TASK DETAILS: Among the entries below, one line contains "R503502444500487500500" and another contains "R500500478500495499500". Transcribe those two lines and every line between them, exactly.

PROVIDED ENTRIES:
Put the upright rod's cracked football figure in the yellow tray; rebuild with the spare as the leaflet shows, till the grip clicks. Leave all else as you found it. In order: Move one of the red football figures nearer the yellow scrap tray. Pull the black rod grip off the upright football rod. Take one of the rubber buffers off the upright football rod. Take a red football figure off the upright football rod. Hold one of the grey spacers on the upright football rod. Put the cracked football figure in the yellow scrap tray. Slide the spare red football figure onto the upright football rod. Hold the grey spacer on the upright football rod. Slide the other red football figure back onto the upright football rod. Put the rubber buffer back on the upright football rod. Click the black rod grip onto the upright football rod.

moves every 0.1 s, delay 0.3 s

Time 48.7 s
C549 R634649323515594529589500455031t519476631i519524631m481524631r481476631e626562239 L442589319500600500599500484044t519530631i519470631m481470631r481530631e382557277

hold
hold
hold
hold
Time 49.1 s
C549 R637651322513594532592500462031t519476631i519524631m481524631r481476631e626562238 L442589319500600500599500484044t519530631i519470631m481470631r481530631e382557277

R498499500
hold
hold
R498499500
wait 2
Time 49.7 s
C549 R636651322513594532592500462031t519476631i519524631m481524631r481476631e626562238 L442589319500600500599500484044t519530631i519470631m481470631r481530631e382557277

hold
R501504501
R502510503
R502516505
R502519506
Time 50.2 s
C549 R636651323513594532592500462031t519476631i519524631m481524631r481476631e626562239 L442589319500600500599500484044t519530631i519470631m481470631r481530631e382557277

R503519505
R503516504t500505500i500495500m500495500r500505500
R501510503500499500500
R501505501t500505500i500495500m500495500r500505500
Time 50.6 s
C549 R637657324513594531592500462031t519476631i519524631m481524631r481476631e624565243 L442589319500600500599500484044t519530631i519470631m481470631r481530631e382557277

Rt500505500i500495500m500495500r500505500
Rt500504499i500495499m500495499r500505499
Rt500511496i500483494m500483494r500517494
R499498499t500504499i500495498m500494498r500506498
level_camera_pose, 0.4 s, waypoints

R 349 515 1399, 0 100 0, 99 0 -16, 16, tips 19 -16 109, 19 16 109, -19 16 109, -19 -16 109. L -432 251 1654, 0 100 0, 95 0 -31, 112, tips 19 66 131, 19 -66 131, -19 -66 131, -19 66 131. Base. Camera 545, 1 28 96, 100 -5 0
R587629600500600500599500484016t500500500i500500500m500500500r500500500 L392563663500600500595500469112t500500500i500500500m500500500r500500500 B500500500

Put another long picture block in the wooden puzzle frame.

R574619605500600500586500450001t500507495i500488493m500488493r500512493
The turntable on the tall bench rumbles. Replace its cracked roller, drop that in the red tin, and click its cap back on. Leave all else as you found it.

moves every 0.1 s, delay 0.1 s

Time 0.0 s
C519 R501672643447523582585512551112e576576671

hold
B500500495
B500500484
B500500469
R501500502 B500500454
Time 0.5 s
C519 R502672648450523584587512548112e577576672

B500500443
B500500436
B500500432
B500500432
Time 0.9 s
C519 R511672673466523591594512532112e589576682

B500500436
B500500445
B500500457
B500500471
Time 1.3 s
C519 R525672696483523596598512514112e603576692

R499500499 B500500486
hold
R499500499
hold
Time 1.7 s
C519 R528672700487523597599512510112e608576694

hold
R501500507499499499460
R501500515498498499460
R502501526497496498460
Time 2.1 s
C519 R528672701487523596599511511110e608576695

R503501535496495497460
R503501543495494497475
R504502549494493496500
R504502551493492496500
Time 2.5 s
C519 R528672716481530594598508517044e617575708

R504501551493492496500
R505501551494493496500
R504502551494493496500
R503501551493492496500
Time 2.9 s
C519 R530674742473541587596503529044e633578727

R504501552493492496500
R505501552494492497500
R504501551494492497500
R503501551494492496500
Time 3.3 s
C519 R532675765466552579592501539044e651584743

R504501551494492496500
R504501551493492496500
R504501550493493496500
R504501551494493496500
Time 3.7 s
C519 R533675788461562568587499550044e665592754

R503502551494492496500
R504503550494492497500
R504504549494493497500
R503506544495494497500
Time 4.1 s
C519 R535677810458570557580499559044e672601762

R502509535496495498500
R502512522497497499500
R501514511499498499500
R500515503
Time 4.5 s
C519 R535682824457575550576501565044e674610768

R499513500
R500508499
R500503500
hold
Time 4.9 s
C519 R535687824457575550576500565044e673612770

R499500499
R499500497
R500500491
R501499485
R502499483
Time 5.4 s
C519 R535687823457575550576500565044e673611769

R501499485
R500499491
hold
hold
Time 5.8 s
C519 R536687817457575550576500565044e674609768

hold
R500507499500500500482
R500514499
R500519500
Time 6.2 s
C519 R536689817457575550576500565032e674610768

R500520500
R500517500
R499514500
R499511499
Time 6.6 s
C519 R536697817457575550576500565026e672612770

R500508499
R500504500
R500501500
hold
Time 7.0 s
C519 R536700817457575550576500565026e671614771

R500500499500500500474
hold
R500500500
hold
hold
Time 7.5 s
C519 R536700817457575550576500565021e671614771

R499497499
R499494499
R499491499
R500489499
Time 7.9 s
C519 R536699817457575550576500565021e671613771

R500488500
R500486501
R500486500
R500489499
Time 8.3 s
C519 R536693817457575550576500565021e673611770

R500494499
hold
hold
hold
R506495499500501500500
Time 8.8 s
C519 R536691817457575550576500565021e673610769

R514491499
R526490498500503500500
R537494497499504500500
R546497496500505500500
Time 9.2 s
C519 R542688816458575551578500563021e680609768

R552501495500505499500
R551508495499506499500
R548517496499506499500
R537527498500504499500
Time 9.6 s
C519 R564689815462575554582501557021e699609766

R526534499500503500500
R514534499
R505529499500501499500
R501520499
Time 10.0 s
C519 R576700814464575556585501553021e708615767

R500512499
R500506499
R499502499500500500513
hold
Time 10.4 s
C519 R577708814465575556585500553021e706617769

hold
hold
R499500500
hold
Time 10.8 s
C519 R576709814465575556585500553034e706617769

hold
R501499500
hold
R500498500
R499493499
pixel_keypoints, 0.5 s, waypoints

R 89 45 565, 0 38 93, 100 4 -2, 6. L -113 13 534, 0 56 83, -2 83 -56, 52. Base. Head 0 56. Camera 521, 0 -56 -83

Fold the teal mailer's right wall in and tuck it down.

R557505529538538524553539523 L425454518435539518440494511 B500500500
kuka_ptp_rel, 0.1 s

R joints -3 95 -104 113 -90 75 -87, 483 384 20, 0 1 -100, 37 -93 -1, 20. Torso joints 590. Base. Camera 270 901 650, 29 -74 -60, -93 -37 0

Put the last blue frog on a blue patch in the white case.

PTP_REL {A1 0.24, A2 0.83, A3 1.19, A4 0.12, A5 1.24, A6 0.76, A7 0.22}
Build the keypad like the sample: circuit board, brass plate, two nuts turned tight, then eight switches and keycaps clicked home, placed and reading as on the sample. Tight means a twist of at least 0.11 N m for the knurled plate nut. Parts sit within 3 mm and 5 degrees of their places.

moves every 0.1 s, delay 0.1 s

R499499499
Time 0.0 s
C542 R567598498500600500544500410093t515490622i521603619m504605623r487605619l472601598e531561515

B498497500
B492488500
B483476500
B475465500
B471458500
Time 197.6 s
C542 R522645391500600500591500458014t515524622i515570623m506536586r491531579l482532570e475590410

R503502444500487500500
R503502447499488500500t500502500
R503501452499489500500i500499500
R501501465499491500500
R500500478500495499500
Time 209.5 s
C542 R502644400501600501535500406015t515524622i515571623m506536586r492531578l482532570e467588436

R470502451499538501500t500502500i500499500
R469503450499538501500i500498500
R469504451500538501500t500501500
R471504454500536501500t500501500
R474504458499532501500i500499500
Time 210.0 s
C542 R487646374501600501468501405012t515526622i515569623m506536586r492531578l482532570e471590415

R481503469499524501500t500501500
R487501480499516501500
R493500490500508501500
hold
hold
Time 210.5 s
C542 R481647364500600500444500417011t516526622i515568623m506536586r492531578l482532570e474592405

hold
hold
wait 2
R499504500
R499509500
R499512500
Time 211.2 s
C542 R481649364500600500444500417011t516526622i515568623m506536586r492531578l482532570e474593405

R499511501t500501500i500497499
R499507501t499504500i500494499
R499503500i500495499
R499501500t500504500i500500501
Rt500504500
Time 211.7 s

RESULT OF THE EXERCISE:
R503502444500487500500
R503502447499488500500t500502500
R503501452499489500500i500499500
R501501465499491500500
R500500478500495499500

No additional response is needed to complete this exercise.